Wanted Sex Offender Blames Police Slowness for Frostbite Amputations
Thursday, February 28, 2002
BANGOR, Maine — No good pursuit goes unpunished; at least for a detective in Maine.
A wanted Florida sex offender who fled into the Maine woods and got lost said he had to have several toes amputated due to frostbite because authorities were slow in apprehending him.
Harvey Taylor, 48, spent at least three nights in the snowy woods in Mattawamkeag after running from a Penobscot County Sheriff's detective a few weeks ago.
Taylor now threatens to sue the detective.
"If he had done his job properly I wouldn't be in the condition that I'm in right now," Taylor told the Bangor Daily News in a telephone interview Tuesday from his room at St. Joseph Hospital. "I would have been in jail that very same day."
Taylor said he lost toes on his left foot.
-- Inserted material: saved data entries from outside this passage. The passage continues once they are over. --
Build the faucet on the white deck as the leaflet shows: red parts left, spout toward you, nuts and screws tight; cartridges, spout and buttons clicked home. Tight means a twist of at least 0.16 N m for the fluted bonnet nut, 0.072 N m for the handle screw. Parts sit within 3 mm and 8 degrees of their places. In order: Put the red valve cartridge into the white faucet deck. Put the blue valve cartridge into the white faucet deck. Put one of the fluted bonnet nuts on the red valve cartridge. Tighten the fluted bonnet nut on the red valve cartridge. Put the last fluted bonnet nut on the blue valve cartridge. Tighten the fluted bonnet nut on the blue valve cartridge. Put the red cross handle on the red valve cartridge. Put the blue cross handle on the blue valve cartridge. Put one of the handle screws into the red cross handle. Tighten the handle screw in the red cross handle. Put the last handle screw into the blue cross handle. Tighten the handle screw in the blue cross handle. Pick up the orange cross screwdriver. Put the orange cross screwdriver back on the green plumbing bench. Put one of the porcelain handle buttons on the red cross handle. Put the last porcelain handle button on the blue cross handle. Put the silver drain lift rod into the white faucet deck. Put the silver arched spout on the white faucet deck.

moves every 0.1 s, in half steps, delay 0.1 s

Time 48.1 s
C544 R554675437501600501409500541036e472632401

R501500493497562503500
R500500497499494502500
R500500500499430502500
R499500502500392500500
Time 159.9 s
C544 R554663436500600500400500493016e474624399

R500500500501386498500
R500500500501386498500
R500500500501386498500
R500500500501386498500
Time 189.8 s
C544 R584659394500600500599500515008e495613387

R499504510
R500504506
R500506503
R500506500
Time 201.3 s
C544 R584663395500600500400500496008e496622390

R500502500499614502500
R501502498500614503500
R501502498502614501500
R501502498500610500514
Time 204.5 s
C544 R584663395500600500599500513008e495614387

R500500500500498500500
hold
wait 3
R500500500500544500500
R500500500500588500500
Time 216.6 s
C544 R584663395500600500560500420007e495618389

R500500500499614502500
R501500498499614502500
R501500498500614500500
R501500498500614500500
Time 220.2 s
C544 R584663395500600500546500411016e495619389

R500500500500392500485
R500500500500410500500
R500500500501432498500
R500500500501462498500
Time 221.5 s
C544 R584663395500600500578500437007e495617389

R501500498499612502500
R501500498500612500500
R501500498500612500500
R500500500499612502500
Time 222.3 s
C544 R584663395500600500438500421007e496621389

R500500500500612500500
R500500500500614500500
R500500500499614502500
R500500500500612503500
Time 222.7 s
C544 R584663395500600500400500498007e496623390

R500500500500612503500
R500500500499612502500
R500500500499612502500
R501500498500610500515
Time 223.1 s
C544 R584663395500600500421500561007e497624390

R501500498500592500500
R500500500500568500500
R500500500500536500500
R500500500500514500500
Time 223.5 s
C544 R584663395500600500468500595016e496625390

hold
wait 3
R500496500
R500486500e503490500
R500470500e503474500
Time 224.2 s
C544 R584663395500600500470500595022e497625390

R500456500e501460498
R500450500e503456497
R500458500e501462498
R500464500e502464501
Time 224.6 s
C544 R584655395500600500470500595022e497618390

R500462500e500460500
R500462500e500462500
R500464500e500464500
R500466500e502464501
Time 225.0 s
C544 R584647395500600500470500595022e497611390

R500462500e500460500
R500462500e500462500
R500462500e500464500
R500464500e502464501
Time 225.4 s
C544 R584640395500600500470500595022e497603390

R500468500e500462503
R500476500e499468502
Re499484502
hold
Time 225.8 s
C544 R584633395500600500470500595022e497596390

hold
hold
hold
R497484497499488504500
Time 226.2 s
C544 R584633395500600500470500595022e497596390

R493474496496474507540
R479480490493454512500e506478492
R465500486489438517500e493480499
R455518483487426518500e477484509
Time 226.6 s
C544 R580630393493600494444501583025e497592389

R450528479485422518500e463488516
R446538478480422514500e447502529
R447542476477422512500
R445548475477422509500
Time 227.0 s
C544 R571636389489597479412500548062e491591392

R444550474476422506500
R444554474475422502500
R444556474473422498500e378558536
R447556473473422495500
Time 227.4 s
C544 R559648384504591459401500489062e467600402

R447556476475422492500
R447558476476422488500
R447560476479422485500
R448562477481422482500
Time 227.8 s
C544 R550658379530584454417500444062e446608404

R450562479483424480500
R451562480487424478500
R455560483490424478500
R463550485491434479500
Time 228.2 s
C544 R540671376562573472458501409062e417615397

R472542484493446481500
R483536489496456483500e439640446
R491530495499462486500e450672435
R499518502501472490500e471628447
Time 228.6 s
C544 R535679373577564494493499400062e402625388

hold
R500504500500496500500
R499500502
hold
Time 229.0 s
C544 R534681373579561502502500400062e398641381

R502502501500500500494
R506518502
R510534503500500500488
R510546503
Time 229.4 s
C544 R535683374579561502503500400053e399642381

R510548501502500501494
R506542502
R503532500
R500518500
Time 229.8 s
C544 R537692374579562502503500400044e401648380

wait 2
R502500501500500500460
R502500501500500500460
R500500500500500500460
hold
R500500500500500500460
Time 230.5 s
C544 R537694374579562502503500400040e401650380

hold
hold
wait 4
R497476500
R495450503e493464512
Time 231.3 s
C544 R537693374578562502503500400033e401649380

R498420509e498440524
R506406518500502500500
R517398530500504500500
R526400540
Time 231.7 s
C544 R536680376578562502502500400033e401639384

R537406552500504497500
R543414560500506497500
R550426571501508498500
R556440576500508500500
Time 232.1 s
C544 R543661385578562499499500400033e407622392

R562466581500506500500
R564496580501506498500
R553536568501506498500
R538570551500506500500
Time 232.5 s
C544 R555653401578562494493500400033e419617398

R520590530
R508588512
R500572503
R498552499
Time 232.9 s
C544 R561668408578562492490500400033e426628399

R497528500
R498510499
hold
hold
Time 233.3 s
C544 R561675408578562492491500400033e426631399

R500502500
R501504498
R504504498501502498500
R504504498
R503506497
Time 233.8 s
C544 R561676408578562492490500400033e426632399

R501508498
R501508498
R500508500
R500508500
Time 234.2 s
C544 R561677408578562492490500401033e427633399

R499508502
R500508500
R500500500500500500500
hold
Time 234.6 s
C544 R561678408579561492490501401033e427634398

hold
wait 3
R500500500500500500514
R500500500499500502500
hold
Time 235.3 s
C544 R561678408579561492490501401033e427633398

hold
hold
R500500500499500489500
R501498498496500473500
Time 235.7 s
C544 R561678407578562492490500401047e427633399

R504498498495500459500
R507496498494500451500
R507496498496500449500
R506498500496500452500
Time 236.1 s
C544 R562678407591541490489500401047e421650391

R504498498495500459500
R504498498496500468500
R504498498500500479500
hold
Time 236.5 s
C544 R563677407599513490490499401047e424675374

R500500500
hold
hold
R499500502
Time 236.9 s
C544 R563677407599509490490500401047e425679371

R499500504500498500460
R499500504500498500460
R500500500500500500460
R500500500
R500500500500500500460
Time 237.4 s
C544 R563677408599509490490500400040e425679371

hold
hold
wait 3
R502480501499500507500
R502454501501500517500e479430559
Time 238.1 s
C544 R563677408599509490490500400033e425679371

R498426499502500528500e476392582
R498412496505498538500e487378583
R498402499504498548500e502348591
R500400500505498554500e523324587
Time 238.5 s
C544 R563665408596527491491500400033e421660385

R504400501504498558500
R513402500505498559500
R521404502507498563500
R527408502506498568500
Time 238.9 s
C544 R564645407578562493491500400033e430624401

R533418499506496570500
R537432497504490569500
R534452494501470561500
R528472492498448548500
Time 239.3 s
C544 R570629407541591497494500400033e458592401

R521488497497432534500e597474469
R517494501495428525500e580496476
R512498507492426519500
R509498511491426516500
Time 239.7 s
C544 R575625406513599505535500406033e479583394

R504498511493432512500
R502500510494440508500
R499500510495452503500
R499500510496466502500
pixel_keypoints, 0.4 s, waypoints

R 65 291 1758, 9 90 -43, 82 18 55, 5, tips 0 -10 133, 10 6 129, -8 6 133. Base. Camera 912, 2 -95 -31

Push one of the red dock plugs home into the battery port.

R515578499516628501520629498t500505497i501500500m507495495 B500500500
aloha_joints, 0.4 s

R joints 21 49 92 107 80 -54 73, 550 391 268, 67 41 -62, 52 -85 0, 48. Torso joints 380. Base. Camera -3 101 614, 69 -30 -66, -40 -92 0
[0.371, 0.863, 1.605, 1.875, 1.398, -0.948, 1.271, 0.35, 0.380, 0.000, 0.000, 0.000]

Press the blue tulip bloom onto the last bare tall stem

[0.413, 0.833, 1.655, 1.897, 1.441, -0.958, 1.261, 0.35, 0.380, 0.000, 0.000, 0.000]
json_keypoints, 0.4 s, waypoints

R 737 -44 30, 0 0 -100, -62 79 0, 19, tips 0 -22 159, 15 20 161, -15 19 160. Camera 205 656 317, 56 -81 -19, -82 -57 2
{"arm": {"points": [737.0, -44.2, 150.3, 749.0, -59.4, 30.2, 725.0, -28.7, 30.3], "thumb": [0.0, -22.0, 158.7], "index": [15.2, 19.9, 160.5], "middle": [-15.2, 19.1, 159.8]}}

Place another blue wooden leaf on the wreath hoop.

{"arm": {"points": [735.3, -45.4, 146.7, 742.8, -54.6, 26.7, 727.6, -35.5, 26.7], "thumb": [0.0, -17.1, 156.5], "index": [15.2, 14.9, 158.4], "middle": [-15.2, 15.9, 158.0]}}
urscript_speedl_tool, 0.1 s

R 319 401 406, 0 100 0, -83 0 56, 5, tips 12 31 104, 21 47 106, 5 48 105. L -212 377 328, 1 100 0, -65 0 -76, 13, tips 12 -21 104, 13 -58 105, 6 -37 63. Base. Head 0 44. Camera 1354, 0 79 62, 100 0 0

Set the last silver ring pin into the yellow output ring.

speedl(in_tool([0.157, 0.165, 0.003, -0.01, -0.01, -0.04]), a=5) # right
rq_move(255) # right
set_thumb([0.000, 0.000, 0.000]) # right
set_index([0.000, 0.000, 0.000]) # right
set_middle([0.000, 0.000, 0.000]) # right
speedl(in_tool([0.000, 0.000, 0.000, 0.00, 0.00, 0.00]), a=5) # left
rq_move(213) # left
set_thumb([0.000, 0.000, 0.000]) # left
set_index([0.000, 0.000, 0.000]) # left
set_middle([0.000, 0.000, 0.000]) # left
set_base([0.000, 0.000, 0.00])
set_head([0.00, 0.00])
A hospital spokesman declined to comment on his condition.
Chief Deputy Glenn Ross of the sheriff's office said the complaining convict is wanted in Brevard County, Fla., for probation violations linked to his convictions for sexual offenses involving a minor child.
Detective Timothy Jameson was assigned the case after authorities learned that Taylor, who had been living in Maine under an alias, was reported in Mattawamkeag.
Jameson met there with Taylor on Feb. 6. Taylor was arrested by police and wardens Feb. 11 after his ordeal in the woods.
Taylor said he had no idea Jameson was a detective.
"I thought he was a nut," Taylor said. "When he opened his coat a little bit I took for granted he was trying to show me, 'Hey, I got a gun.' I took off running and he chased me until I got to the side of the woods."
Ross said the detective opened his coat to show his badge, but Taylor refused to identify himself and jumped into a car driven by another person and left.
The detective called for assistance and pursued the vehicle in his cruiser before Taylor jumped out of the car and ran into the woods, Ross said.
Jameson followed Taylor's tracks a few hundred yards into the woods, but could not find Taylor. Ross said police patrolled the area and sent out an alert to other agencies.
Taylor said he got lost and spent three nights in the woods where snow was knee and hip deep. An ice storm hit the first night and it later snowed, he said.
Taylor said he followed a bird out of the woods, then went to a Mattawamkeag residence, where police and wardens came the following day.
"I didn't run. I couldn't," said Taylor.